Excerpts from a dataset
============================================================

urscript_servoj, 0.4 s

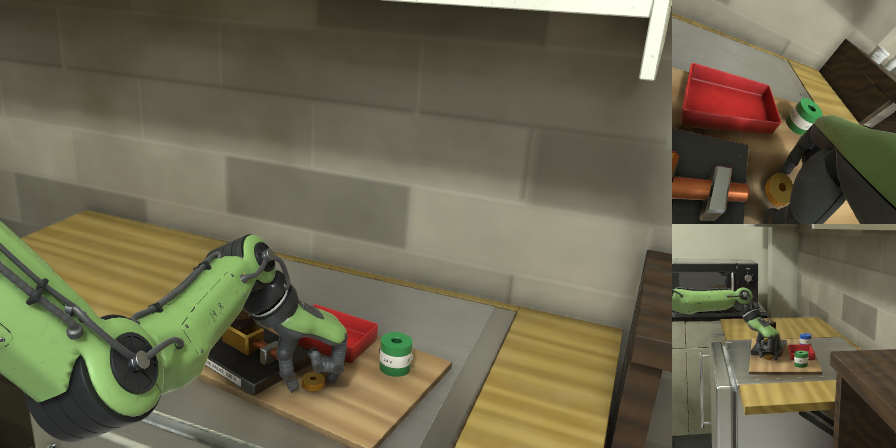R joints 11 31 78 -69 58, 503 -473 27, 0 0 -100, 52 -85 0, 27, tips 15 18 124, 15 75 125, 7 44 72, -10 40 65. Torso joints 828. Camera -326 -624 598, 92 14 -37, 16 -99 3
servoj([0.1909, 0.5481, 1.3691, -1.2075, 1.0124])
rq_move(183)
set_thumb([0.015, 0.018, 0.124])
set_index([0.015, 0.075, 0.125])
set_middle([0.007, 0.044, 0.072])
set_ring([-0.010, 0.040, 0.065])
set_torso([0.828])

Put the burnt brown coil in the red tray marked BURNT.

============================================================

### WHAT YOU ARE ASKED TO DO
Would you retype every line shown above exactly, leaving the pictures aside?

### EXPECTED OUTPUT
urscript_servoj, 0.4 s

R joints 11 31 78 -69 58, 503 -473 27, 0 0 -100, 52 -85 0, 27, tips 15 18 124, 15 75 125, 7 44 72, -10 40 65. Torso joints 828. Camera -326 -624 598, 92 14 -37, 16 -99 3
servoj([0.1909, 0.5481, 1.3691, -1.2075, 1.0124])
rq_move(183)
set_thumb([0.015, 0.018, 0.124])
set_index([0.015, 0.075, 0.125])
set_middle([0.007, 0.044, 0.072])
set_ring([-0.010, 0.040, 0.065])
set_torso([0.828])

Put the burnt brown coil in the red tray marked BURNT.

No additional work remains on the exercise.